We and others have been using deep learning methods to identify patients at risk of respiratory failure. In Chest, Shashikumar et al. reported [
22] excellent AUROCs (0.895 for derivation and 0.882 for validation) for all patients and even stronger AUROCs for COVID-19 patients (0.918 to 0.943 during prospective validation) for a deep learning model that consistently outperformed expert clinicians and established predictors, including the ROX index. The deep learning model was validated in COVID-19 and non-COVID-19 patients from two major academic medical centers. The implementation of this technique is ongoing but may well be supplemented with the use of the AGM to further improve the predictive models. Moreover, data enrichment using the AGM may improve actionability of the deep learning methods (e.g., clinicians could use the OD to determine optimal interventions prior to obvious respiratory deterioration).

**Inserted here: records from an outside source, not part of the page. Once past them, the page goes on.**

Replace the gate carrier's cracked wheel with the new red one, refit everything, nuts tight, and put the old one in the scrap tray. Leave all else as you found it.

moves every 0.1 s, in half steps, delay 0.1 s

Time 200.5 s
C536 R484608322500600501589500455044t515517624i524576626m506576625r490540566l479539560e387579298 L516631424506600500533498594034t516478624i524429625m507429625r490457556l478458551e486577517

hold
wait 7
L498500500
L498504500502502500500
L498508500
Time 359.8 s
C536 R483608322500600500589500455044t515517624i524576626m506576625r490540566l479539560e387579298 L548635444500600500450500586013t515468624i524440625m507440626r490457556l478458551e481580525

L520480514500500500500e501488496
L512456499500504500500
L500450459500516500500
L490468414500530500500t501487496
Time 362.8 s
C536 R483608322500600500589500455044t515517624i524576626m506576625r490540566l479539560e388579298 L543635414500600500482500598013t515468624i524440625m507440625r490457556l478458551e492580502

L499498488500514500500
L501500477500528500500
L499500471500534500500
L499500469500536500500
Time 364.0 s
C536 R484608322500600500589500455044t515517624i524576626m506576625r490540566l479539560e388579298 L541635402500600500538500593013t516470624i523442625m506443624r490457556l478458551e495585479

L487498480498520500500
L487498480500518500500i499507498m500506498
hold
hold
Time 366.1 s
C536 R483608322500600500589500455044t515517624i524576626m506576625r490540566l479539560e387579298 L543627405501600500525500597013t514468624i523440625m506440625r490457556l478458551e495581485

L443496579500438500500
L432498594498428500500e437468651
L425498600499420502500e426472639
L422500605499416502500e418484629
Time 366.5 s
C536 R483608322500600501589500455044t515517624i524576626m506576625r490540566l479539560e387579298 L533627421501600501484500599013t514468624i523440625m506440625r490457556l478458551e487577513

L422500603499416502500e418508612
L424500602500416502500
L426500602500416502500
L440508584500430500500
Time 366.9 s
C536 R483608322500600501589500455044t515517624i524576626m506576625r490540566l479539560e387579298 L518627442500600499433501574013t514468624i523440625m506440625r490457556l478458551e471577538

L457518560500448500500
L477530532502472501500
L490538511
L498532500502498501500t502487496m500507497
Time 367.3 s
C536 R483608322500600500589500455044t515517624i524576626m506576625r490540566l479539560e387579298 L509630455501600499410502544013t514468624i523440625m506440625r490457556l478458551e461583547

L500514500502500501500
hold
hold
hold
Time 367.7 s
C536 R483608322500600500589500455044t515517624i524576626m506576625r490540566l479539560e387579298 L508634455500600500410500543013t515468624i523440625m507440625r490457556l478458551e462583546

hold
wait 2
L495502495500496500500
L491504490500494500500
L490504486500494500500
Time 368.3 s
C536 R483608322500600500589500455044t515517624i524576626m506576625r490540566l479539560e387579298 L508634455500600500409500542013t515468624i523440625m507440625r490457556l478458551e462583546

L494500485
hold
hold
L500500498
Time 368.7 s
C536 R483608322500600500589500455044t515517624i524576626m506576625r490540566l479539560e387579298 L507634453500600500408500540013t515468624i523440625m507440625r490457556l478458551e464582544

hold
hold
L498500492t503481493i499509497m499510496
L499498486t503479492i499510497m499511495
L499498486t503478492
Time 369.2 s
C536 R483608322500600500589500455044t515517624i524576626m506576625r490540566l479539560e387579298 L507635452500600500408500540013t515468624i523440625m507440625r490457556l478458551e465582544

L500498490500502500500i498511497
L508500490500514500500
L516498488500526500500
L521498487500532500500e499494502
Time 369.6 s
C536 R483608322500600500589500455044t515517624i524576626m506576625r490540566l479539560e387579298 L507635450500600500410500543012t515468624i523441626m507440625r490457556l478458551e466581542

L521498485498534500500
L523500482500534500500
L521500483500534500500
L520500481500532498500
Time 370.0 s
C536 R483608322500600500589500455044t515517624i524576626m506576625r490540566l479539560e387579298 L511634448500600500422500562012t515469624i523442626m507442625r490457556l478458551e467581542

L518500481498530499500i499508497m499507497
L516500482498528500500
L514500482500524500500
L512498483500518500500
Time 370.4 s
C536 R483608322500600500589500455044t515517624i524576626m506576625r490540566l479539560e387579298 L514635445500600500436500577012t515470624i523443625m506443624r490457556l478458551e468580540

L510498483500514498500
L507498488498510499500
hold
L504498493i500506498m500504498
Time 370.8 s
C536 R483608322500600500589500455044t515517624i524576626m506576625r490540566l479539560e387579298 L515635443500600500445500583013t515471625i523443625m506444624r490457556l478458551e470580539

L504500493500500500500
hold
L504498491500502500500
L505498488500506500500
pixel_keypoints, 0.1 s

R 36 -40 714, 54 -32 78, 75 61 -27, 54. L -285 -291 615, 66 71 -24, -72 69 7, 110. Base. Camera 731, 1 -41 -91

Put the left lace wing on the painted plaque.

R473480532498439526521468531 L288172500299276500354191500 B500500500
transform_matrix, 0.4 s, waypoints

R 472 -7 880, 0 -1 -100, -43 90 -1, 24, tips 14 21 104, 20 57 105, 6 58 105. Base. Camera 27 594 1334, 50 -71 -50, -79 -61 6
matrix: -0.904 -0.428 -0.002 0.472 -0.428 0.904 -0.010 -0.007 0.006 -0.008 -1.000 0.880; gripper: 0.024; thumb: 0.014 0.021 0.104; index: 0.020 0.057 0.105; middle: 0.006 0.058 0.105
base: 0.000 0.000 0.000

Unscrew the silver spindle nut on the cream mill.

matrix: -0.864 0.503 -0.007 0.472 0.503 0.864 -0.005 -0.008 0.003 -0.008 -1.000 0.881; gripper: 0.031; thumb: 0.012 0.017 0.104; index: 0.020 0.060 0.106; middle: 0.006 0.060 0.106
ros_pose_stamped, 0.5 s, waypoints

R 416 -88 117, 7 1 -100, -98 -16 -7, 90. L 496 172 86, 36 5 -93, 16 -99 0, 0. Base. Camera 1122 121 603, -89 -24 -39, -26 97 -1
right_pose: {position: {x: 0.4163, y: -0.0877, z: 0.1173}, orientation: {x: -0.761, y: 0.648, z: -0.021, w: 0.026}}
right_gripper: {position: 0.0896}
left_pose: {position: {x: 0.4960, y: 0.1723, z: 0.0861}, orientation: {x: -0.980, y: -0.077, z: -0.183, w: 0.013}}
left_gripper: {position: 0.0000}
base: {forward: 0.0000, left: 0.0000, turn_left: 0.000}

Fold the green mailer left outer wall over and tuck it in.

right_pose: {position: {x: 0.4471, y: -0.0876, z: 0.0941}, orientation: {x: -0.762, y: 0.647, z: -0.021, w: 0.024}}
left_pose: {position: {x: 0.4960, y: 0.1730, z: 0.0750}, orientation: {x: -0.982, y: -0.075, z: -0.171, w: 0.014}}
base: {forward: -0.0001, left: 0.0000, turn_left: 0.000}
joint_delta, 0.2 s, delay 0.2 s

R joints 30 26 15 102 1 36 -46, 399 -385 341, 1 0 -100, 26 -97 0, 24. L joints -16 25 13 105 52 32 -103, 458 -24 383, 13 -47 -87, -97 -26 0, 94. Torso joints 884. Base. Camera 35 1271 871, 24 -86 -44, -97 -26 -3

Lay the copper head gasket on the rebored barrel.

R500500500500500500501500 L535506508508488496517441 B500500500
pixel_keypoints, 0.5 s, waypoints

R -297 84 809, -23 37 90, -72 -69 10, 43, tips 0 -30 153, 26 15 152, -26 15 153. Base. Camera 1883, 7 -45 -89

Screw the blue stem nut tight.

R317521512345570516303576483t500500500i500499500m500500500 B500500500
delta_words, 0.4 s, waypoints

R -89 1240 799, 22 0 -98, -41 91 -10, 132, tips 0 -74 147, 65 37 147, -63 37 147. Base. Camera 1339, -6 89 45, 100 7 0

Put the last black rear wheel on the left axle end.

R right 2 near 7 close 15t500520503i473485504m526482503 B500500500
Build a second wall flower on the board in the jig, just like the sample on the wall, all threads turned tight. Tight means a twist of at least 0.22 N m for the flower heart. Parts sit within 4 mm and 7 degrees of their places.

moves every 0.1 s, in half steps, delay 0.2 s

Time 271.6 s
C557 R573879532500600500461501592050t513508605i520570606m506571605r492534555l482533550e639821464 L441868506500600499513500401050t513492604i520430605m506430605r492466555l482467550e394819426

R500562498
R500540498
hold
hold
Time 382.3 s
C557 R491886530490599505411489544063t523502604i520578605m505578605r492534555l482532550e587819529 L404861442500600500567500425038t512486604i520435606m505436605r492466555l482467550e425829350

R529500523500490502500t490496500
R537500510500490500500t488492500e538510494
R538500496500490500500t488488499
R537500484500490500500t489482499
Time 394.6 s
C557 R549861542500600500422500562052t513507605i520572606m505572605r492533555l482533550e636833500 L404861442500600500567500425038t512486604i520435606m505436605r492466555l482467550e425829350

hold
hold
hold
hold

Despite our study’s strengths, we acknowledge a few limitations. First, while noninvasive and rapid, the AGM requires patient engagement and some degree of stability in the respiratory rate and pattern. This issue limits its utility as a continuous, passive screening tool, such as the fingertip pulse oximeter; however, we believe it can still be used in a screening capacity by bedside nurses, respiratory therapists, and physicians at intervals, much like routine vital signs, and advocate for its addition to, not replacement of, pulse oximetry. Second, although our goal was to enroll a cohort with rich diversity, we ultimately included only ten black participants (13.7%) plus three of mixed race, which is more than predicted for San Diego County but could clearly be improved with multicenter studies. We further acknowledge that this is a single-center, two-site study, which may further limit its generalizability. Third, we did not perform an interventional study and thus cannot be confident which findings are clinically actionable. For example, future studies could attempt to identify patients likely to benefit from early empiric antibiotics or noninvasive ventilation prior to obvious clinical deterioration. Fourth, we chose “the need for supplemental oxygen” as a clinically important outcome but recognize that need for intubation or extracorporeal membrane oxygen (ECMO) may well have different predictors. Fifth, given the dynamic nature of patients at risk, we recognize that oxygen requirements within 24 h may differ for AGM readings taken early versus late in this window. However, we would argue that such random misclassifications should bias towards the null hypothesis, potentially making our statistically significant results somewhat stronger. Subsequent studies could assess multiple AGM readings over time, such that the trajectory of deterioration versus improvement could be more carefully defined. Despite these limitations, we view our findings as important, and they could potentially yield salient future studies.